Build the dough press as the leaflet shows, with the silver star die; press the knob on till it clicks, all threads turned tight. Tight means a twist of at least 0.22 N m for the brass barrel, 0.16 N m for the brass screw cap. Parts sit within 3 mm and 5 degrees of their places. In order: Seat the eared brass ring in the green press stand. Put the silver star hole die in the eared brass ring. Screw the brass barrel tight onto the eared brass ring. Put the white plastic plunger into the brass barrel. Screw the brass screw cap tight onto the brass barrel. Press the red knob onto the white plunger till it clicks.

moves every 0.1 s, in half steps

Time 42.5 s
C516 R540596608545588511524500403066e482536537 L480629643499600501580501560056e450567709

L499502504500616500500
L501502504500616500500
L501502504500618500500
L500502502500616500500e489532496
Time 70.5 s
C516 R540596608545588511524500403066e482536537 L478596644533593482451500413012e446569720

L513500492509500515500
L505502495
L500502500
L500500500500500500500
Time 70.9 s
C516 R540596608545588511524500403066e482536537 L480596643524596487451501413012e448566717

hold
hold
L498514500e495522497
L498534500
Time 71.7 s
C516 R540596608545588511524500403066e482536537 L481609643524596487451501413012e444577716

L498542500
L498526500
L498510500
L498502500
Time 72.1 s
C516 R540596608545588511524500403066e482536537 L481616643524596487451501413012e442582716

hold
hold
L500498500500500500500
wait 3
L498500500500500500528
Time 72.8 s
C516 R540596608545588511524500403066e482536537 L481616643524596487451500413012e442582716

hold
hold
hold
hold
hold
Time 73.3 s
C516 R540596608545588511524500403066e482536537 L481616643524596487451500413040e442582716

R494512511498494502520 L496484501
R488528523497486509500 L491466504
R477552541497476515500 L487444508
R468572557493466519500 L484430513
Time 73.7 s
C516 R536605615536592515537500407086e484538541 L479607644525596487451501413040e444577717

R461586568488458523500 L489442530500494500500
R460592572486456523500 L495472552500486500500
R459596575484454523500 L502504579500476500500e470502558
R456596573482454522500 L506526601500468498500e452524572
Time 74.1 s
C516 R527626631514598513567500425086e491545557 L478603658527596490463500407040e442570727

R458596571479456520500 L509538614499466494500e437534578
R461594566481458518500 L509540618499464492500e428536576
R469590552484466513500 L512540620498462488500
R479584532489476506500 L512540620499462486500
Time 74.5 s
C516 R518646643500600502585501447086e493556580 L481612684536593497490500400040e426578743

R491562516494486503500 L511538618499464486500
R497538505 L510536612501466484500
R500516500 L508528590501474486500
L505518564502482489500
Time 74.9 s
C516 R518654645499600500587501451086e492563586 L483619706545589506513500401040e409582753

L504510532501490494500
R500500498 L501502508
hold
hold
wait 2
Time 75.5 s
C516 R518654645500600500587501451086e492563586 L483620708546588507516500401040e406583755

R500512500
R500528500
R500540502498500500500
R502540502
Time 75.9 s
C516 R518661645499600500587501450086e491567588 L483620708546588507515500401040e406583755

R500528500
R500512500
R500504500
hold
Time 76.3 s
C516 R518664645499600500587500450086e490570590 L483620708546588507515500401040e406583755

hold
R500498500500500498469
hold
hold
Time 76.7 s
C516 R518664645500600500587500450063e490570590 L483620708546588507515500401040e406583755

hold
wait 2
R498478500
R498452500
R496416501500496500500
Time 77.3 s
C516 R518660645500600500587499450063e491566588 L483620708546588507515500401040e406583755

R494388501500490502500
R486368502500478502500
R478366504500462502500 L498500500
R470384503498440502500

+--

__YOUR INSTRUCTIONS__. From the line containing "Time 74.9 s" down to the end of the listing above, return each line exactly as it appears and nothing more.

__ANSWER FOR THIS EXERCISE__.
Time 74.9 s
C516 R518654645499600500587501451086e492563586 L483619706545589506513500401040e409582753

L504510532501490494500
R500500498 L501502508
hold
hold
wait 2
Time 75.5 s
C516 R518654645500600500587501451086e492563586 L483620708546588507516500401040e406583755

R500512500
R500528500
R500540502498500500500
R502540502
Time 75.9 s
C516 R518661645499600500587501450086e491567588 L483620708546588507515500401040e406583755

R500528500
R500512500
R500504500
hold
Time 76.3 s
C516 R518664645499600500587500450086e490570590 L483620708546588507515500401040e406583755

hold
R500498500500500498469
hold
hold
Time 76.7 s
C516 R518664645500600500587500450063e490570590 L483620708546588507515500401040e406583755

hold
wait 2
R498478500
R498452500
R496416501500496500500
Time 77.3 s
C516 R518660645500600500587499450063e491566588 L483620708546588507515500401040e406583755

R494388501500490502500
R486368502500478502500
R478366504500462502500 L498500500
R470384503498440502500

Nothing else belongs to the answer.